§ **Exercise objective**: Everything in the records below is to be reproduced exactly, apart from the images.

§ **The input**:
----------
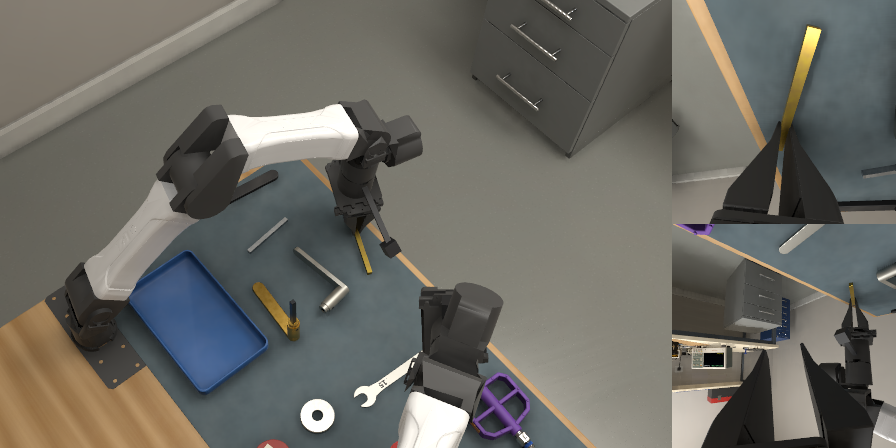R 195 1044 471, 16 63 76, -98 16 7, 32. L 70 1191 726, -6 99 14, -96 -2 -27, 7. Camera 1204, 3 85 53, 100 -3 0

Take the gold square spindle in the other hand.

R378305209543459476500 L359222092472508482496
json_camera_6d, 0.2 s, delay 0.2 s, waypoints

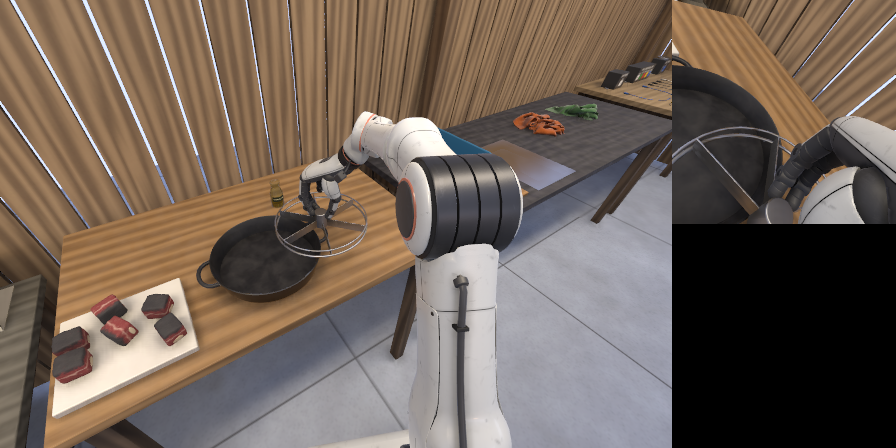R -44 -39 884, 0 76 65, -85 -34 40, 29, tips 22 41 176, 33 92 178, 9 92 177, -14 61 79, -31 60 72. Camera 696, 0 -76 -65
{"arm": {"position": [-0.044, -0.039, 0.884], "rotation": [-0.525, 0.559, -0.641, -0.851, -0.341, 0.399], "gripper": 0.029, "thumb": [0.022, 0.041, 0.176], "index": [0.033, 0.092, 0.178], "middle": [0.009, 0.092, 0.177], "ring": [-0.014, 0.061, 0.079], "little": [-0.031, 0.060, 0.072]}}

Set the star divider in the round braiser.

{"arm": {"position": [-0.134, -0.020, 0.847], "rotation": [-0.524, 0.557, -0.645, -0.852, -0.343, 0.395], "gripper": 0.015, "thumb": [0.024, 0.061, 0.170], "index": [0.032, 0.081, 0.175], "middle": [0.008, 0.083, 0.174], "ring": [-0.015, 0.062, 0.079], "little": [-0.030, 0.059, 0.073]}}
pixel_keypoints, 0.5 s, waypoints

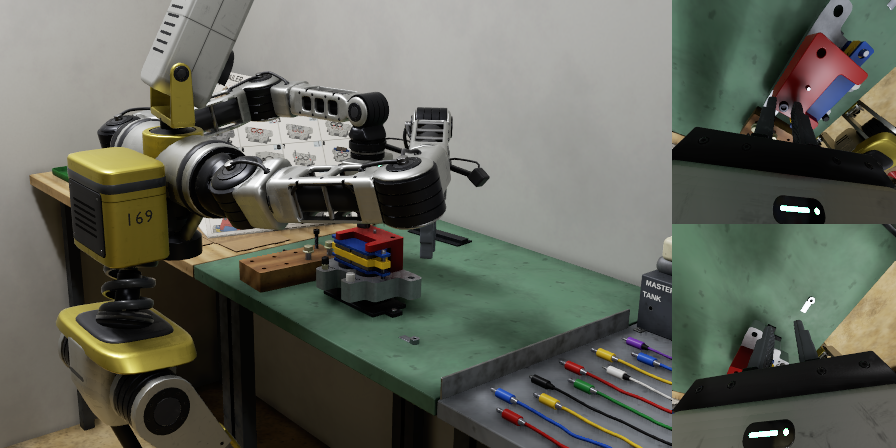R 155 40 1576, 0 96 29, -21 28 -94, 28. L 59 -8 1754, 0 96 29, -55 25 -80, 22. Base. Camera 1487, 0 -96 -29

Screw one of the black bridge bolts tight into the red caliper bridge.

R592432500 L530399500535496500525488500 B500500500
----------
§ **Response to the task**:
R 195 1044 471, 16 63 76, -98 16 7, 32. L 70 1191 726, -6 99 14, -96 -2 -27, 7. Camera 1204, 3 85 53, 100 -3 0

Take the gold square spindle in the other hand.

R378305209543459476500 L359222092472508482496
json_camera_6d, 0.2 s, delay 0.2 s, waypoints

R -44 -39 884, 0 76 65, -85 -34 40, 29, tips 22 41 176, 33 92 178, 9 92 177, -14 61 79, -31 60 72. Camera 696, 0 -76 -65
{"arm": {"position": [-0.044, -0.039, 0.884], "rotation": [-0.525, 0.559, -0.641, -0.851, -0.341, 0.399], "gripper": 0.029, "thumb": [0.022, 0.041, 0.176], "index": [0.033, 0.092, 0.178], "middle": [0.009, 0.092, 0.177], "ring": [-0.014, 0.061, 0.079], "little": [-0.031, 0.060, 0.072]}}

Set the star divider in the round braiser.

{"arm": {"position": [-0.134, -0.020, 0.847], "rotation": [-0.524, 0.557, -0.645, -0.852, -0.343, 0.395], "gripper": 0.015, "thumb": [0.024, 0.061, 0.170], "index": [0.032, 0.081, 0.175], "middle": [0.008, 0.083, 0.174], "ring": [-0.015, 0.062, 0.079], "little": [-0.030, 0.059, 0.073]}}
pixel_keypoints, 0.5 s, waypoints

R 155 40 1576, 0 96 29, -21 28 -94, 28. L 59 -8 1754, 0 96 29, -55 25 -80, 22. Base. Camera 1487, 0 -96 -29

Screw one of the black bridge bolts tight into the red caliper bridge.

R592432500 L530399500535496500525488500 B500500500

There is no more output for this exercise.